Guida destacou a importância da Fundape para a Ufac e para outras instituições da Região Norte. Para ela, a fundação passou por um processo de fortalecimento nos últimos anos. “A Fundape hoje nos faz realizar, na verdade, todas as parcerias de formação de docentes, de ensino, de pesquisa, de extensão, de inovação”, afirmou.
Segundo a reitora, a fundação ampliou sua atuação para além do Acre, atendendo também instituições de Rondônia, Amapá e Roraima. “Olha a grandeza disso. E nós, enquanto Universidade Federal do Acre, temos que nos orgulhar”, pontuou.
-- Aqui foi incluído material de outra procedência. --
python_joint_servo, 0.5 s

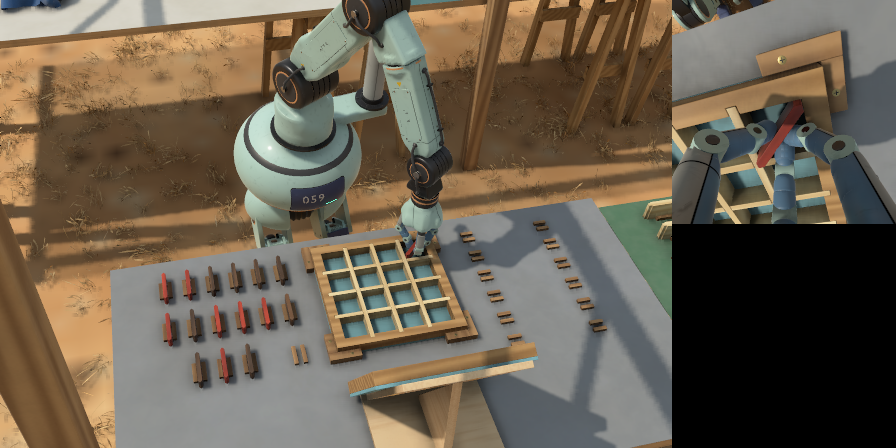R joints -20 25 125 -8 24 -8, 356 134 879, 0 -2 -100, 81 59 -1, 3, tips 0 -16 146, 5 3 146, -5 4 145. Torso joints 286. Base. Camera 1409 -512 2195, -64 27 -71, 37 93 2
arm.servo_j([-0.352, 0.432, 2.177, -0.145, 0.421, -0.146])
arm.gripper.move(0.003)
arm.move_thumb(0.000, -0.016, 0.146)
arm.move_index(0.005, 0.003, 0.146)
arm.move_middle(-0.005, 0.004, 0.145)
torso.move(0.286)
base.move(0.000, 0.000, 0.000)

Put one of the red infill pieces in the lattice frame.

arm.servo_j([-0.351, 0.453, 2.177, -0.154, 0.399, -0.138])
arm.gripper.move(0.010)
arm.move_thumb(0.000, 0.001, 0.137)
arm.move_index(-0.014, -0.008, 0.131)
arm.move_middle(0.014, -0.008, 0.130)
O diretor-presidente da Fundape, Ismar Bernardo de Araújo, disse que a inauguração da sede própria representa uma conquista construída com dedicação, trabalho em equipe e visão de futuro. “Hoje não celebramos apenas a abertura de um novo espaço físico; celebramos uma conquista construída com dedicação, trabalho em equipe, visão de futuro e confiança.”

Ismar lembrou que a Fundape foi instituída em 22 de junho de 1998 e completa 28 anos em 2026. Atualmente, a fundação conta com 38 colaboradores, representa quatro universidades federais, três institutos federais e um hospital universitário, estando presente em quatro Estados da região Norte.
Membro fundador da Fundape e pró-reitor de Planejamento da Ufac, Alexandre Hid, relembrou a criação da fundação e os desafios enfrentados ao longo da trajetória institucional. “Hoje a fundação está aí forte e firme para maiores e melhores desafios.”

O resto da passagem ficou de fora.